Wednesday, October 15, 2014

Lessons from a Pickle Jar

It was a late Sunday afternoon when in the midst of sautéing my vegetables (I say “sauté” because it sounds and spells fanciful, although I was only chopping my potatoes) my Tambrahm cells kicked in and a vision of curd rice and pickle popped in my head, because any afternoon meal of a Tambrahm’s palate is incomplete if it didn’t end with curd rice and mango pickle. So, I plugged my earphones, put my clothes on, tied my shoes, and turned off the stove (yes, exactly in that order) and walked all the way to the nearest supermarket salivating at the prospect of tasting steaming rice lathered with curd bathed in a sprinkling of hot spices that envelope the mango pickle--a holy matrimony of curd rice and spicy mango pickle that only ones from Chennai could understand (I am not sure about you, but I am smacking my lips as I am typing this).

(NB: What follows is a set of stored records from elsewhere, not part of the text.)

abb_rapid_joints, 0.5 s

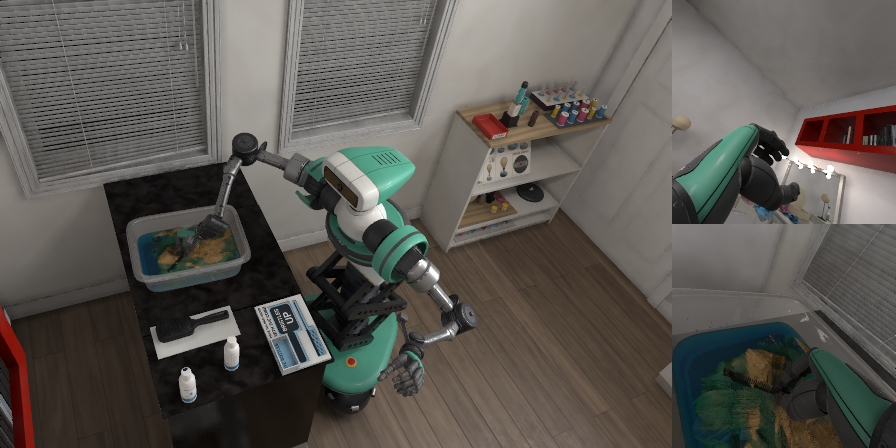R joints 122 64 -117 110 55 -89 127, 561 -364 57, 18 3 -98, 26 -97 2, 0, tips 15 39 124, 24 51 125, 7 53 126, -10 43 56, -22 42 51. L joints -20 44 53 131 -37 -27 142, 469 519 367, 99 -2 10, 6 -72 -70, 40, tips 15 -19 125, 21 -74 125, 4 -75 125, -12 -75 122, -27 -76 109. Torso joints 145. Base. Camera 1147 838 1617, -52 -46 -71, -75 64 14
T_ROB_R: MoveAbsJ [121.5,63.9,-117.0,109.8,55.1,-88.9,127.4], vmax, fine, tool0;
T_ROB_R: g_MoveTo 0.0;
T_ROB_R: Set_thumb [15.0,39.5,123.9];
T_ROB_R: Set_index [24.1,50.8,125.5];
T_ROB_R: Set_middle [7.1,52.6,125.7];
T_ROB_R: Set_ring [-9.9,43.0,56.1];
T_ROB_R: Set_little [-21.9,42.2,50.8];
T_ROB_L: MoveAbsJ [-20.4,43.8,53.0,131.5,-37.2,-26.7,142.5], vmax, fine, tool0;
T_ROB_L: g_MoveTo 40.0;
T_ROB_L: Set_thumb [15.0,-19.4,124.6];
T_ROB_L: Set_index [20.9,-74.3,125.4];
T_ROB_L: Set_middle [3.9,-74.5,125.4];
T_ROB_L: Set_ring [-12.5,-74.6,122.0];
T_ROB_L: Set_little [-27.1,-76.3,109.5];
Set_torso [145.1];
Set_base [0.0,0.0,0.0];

I entered the supermarket vowing not to listen to the calls of a plethora of food items that looked tempting and mouth-watering, but of which I had no idea how to use in my novice-level cooking. From Mexico to Italy to China, the shelves were filled with ingredients from all over the world, calling out to me, Use me! I taste delicious! You won’t regret it! They said. One day, when I have enough money to experiment with, I’ll buy some exotic sounding items and create a fusion of ingredients from different corners of the globe and make my own World Cuisine, but for now, I am going to buy that bottle of curd and that jar of pickle, I told myself.


I walked out of the supermarket with a bottle of curd, a jar of pickle (which was a vadu maanga at that) and a satisfaction of knowing I had not wasted money on any fancy-sounding food products.


I reached home and spent the next one hour cooking my lunch all the while dreaming about the curd rice and mango pickle that I will be devouring after my main course. Once the time came for me to open the bottle, imagine my surprise when the lid wouldn’t come off. The downside of living in a rented apartment is that you cannot let off steam by smashing a bottle against the floor or by punching a hole in the wall, which is how I used to approach any crisis when I was living in my own home.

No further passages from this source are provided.